Seriously. What is wrong with you people? Are you seriously going to kill the experts who are pretty much the foundation of your entire community? An engineer who was able to find a flaw when nobody else was able to? A doctor who saved someone’s life? You seriously think a dose of anesthesia is much more important and worth the life and skills of someone else? What kind of drugs are you guys smoking????

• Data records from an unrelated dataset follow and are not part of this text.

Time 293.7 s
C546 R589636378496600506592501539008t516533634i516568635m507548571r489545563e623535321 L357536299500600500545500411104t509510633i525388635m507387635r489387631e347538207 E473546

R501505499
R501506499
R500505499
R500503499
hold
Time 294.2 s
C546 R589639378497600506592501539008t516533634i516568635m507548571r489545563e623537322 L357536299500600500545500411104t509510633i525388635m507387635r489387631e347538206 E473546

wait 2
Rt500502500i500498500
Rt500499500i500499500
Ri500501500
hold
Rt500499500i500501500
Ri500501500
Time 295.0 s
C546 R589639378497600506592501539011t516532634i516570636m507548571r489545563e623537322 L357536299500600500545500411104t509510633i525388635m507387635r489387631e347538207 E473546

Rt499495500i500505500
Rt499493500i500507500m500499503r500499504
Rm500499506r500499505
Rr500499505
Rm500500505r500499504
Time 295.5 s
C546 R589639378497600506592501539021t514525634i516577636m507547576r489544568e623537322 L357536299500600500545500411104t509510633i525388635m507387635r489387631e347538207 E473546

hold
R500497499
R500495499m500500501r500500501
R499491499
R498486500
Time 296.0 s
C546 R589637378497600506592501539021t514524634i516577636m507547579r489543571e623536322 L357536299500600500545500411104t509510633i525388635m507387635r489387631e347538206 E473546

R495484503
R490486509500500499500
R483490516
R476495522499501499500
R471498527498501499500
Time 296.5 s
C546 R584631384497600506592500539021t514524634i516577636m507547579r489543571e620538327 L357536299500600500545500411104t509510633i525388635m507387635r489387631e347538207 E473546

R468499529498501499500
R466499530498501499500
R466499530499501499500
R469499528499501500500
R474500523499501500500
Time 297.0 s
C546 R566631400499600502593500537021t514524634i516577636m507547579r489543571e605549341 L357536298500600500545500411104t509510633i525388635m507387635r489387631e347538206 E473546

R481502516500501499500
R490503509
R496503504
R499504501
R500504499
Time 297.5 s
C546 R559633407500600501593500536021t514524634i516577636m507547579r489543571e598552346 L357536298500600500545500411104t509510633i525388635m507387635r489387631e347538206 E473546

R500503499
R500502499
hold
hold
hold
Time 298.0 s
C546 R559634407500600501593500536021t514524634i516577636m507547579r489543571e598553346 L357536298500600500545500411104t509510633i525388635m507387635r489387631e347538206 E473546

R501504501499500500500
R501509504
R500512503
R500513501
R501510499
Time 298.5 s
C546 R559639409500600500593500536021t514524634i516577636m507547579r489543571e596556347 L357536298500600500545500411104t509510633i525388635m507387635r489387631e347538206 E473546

And seriously, you’re putting your lives in the hands of a hundred delinquents? Why not send real experts who can really analyse data in the planet? Heck, with our technology today, you can guess the components of planets light years away and you can’t see radioactivity going on in Earth? Also, Geiger counter. Ever heard of it?
I’m not buying it, guys.
I am very unimpressed. The bad stuff overshadow the few good. Couple that with immature and juvenile writing, bad acting, seriously cliché tropes, big plotholes, and it all comes down to one more TV show that thinks the viewers are a mindless audience. Gone are the days when sci-fi used to be awesome. Gone are the days when sci fi shows were well though-out, with an intelligent plot and intelligent dialogue. I’m still going to continue this series, with a very dim hope it will get better. I’m not betting on it though.